Opening very large CSV files in the browser
Last week I talked about opening a very large CSV file within ElectronJS based app. That post talked about how to work around the 500MB limit of a string in JavaScript for Chromium browser. I decided to push the boundary so that even larger CSV files can be opened. It turns out it is possible to open even larger files and the same techniques can be used in both ElectronJS (or NodeJS) but also within the browser.
Eventually, SQL Frames managed to load more than 1GB file with 10 million records first in ElectronJS and then within the standard Chrome browser itself. Here is how it was done.
DEMO
If you have a large CSV file handy, see if it can be processed within the browser using the following UI.
Your file is completely processed within the browser and is not uploaded to any server.
Immutability and substrings
In JavaScript, strings are immutable. See the following code to understand this.
let x = 'abcdef';
x[1] = 'z';
console.debug(x);
> 'abceef' // the result is still 'abcdef' because x can't be mutated
See Mutable for more details about mutablity in JavaScript.
When someone needs a substring of a given string, it is possible to create a brand new string containing the substring value or make use of the original string as the backing store for the substring by just keeping track of the start and end positions. This later optimization works well in some cases and V8 engine makes use of this optimization. The problem with this optimization is that if the original string is several MB but the final substring is only a few bytes, it still retains the original string in memory costing a lot of memory.
When parsing a CSV file, the file is first read and the then processed in chunks. When processing 1 GB file, each chunk can be potentially a few MB and all of these raw strings are retained in memory if the corresponding fields just use substring function to get their values. This is what Papa Parse and most programs do.

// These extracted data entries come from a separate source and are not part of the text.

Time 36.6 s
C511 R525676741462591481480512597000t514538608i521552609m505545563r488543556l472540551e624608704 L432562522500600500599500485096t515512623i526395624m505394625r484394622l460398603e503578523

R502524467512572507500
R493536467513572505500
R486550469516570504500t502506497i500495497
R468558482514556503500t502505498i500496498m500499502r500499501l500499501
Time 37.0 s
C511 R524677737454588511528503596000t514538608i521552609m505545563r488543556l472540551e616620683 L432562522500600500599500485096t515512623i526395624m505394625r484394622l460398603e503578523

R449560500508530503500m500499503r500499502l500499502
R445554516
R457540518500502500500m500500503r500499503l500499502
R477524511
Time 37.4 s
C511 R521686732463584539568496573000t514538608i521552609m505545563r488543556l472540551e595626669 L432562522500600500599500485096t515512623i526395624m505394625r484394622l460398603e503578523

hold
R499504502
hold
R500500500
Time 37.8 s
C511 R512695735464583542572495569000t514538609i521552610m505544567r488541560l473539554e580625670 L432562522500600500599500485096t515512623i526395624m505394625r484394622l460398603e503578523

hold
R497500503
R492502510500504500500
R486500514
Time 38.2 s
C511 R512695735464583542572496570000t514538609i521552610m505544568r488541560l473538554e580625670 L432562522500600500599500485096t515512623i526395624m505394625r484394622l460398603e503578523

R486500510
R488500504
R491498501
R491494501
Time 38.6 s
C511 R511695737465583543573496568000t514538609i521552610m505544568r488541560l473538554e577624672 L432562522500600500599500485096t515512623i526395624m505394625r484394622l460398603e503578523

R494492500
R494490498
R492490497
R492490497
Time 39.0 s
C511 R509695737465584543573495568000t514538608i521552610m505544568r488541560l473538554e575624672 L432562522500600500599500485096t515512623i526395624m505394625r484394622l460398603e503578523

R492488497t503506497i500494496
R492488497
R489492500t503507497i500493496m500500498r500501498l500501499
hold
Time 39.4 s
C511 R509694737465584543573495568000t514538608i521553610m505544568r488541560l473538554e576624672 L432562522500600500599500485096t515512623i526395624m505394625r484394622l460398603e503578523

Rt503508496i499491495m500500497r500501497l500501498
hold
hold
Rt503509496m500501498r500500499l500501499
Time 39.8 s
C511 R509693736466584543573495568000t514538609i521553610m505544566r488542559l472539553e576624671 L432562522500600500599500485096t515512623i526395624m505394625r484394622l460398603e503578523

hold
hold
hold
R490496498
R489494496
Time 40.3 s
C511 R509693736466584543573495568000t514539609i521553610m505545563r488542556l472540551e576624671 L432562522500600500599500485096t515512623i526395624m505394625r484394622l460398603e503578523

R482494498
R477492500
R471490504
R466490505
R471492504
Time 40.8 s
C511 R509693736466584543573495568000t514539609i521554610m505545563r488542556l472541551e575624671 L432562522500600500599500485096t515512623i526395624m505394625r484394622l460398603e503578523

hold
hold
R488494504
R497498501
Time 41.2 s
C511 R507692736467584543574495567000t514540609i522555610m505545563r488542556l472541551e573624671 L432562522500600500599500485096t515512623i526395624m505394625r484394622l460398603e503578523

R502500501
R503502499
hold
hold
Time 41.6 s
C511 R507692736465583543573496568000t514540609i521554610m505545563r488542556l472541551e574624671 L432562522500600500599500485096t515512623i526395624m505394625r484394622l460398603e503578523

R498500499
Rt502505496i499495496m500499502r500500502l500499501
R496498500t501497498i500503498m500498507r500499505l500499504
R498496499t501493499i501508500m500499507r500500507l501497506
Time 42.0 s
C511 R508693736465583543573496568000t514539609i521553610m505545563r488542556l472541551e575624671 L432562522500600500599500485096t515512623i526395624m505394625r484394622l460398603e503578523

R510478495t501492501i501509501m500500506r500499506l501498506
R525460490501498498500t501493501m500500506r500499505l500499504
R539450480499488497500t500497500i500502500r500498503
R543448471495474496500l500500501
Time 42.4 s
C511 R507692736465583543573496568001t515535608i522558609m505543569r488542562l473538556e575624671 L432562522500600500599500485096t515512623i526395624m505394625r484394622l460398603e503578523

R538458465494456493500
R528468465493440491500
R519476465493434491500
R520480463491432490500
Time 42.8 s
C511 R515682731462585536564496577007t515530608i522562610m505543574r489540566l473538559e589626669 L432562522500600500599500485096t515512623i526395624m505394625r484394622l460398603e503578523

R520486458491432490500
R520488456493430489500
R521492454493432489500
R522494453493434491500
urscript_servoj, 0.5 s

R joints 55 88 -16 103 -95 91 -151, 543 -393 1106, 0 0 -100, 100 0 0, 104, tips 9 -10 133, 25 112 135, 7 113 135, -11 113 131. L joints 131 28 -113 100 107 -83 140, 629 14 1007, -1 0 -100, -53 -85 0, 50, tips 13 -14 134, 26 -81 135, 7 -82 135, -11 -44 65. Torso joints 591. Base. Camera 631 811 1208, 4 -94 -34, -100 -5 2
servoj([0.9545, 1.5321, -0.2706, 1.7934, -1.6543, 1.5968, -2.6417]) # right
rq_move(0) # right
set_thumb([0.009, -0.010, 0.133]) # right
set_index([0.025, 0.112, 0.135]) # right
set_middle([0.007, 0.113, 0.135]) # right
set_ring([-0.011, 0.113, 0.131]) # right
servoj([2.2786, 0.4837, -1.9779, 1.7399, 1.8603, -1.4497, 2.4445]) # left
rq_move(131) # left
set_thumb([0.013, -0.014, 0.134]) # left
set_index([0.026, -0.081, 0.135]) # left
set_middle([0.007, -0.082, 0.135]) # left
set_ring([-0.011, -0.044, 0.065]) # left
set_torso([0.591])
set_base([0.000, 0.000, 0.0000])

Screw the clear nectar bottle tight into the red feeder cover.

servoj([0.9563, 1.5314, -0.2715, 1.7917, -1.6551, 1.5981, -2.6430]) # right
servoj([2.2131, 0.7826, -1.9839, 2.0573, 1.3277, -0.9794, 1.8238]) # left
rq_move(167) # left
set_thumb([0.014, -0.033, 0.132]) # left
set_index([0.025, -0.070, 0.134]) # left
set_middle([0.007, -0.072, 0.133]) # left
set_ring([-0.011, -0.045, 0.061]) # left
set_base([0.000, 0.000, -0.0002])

Lot of reallife data has a lot of repeating values. String and date dimensions and even many numbers repeat quite a bit. Imagine each of these unique values are tracked and all the repeations are substituted with these unique values. This can drastically reduce the size requirements. However, by using the substring, we lose the ability to make use of a smaller string. While there is no fix from V8 yet, one workaround is the following
let x = 'SQL Frames rocks!';
const sqlframes = (' '+x.substring(0,10)).substring(1);
What we are doing is to take a substring, prepend it with a blank character which forces creation of a new string and then getting a substring out of it by discarding the first character.
Web Workers
These optimizations almost worked except it failed when using web workers with Papa Parse. In case of ElectronJS web worker was not possible because of some object cloning issue and so web workers were not used but was able to parse 1+ GB file with 10 million rows.
However, this technique didn't work in the browser and I almost assumed it that it won't be possible to fix. However, I noticed that by disabling web workers the browser behavior was indeed indentical to the ElectronJS version and could successfully parse the same large CSV file.
Upon investigation it turns out, when using web workers, it is not possible to control the incoming stream of data. Papa Parse has the ability to pause/resume but it doesn't work with web workers. Because of this, the entire file is being read into memory. Ironically, you typically need a web worker when dealing with a large file as it takes more time to process but it is also in this scenario that it can cause memory problems! For the moment, SQL Frames decided to disable web workers by default.